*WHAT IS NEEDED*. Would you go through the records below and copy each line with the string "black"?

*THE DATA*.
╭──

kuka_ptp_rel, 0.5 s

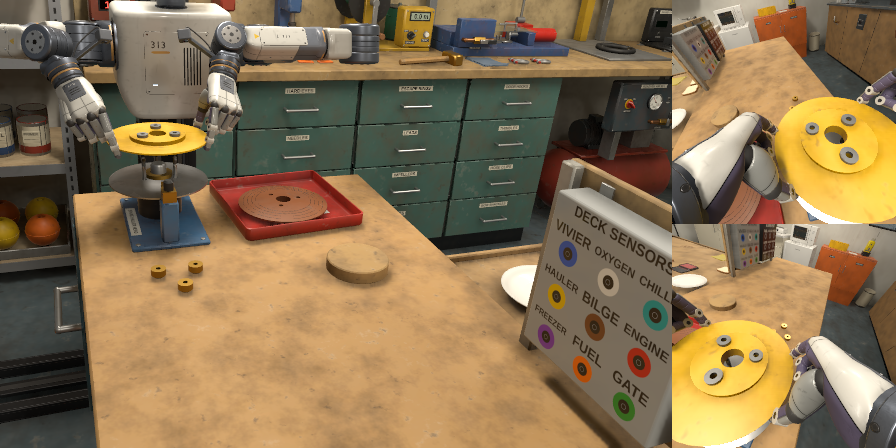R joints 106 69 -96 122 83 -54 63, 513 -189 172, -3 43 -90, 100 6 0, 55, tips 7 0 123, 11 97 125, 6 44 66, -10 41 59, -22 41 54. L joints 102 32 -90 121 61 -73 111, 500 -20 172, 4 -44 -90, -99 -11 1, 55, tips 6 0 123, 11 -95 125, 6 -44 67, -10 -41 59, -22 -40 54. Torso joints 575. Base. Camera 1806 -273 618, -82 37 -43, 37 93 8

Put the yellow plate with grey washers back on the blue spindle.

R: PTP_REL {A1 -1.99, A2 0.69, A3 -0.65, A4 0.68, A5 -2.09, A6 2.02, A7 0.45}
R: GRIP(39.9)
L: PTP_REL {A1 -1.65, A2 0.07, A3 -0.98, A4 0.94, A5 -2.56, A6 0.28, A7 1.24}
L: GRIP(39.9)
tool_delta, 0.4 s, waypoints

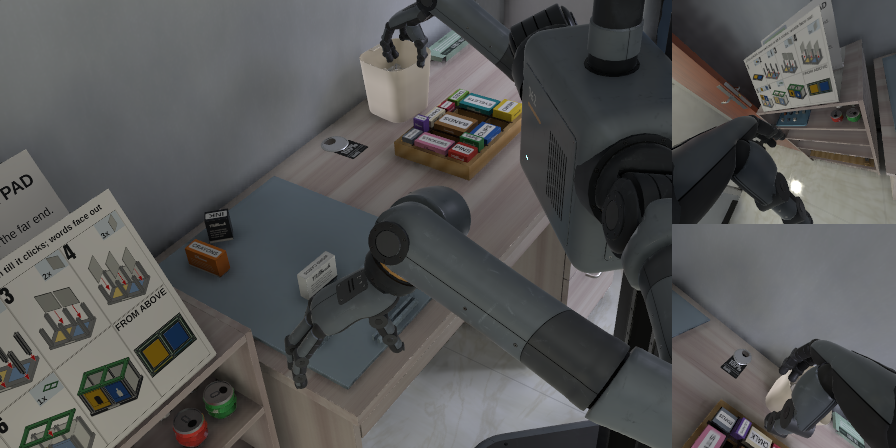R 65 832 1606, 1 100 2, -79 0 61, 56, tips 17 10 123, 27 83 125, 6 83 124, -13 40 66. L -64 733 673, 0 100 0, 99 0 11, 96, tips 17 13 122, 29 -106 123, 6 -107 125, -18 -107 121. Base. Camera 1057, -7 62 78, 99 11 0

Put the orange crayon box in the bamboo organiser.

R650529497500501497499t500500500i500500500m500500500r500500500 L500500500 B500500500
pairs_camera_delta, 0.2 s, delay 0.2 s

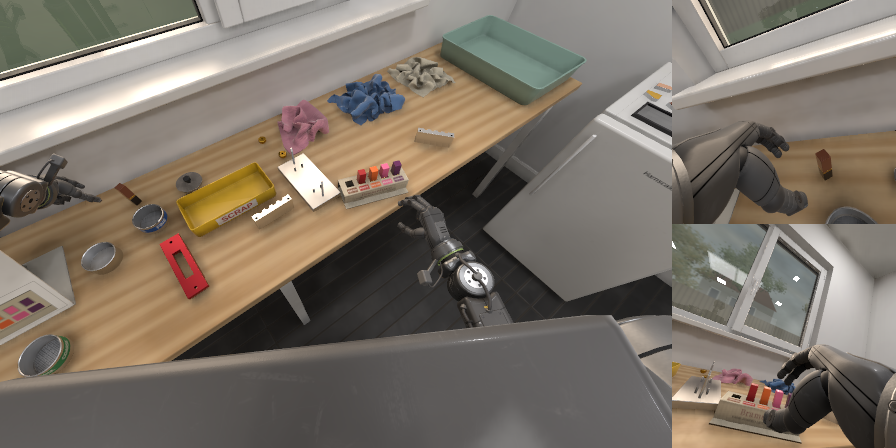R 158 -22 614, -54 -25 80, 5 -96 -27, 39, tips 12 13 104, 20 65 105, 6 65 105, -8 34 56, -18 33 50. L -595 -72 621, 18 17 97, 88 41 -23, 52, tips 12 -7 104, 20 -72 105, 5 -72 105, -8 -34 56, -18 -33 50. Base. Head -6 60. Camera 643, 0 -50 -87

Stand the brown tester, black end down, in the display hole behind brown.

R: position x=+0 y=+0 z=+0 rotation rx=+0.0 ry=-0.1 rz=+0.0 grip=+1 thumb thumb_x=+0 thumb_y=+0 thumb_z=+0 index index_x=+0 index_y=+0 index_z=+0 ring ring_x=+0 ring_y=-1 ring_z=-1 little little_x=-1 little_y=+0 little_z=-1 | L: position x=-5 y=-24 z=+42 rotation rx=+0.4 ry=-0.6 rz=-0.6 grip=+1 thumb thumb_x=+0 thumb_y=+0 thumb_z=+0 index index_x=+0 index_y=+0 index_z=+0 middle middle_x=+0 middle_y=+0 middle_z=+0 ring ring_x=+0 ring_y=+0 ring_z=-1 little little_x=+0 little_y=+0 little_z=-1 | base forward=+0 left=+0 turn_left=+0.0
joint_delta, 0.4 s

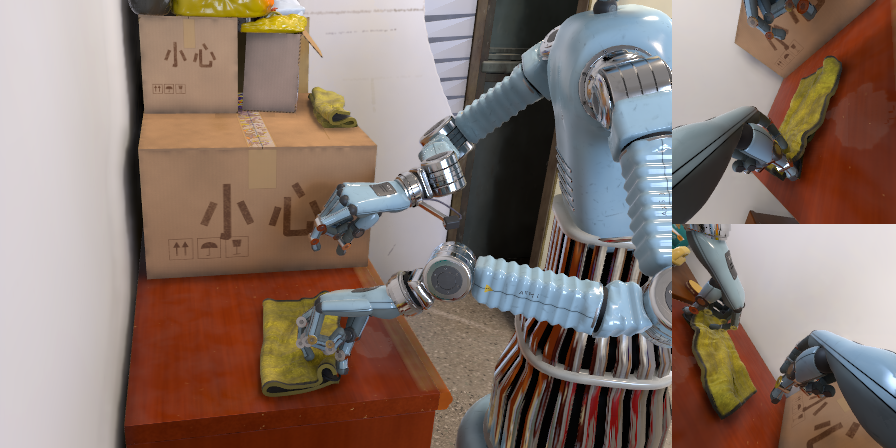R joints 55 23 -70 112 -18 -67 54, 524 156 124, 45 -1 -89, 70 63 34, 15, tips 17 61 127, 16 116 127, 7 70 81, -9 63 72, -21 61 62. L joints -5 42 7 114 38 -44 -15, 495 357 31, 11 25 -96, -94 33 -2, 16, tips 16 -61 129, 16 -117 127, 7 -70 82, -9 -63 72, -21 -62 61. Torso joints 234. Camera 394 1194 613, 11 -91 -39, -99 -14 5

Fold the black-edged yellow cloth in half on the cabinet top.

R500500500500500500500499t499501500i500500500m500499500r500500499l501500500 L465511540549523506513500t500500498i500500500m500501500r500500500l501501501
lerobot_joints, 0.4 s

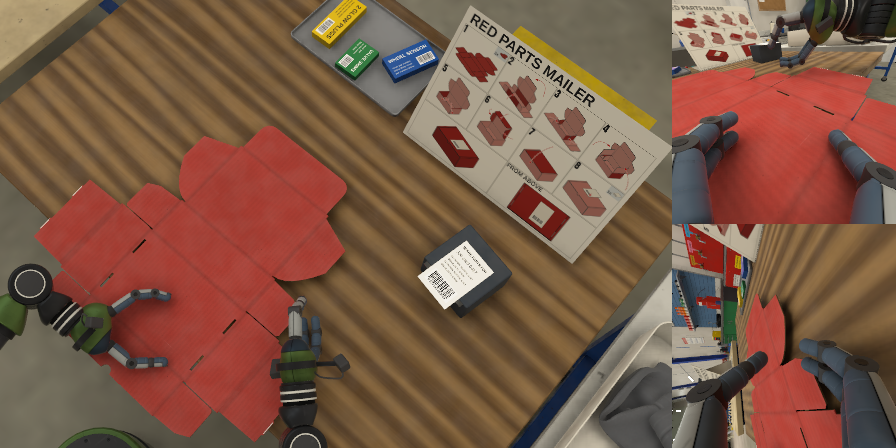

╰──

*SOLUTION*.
Stand the brown tester, black end down, in the display hole behind brown.
Fold the black-edged yellow cloth in half on the cabinet top.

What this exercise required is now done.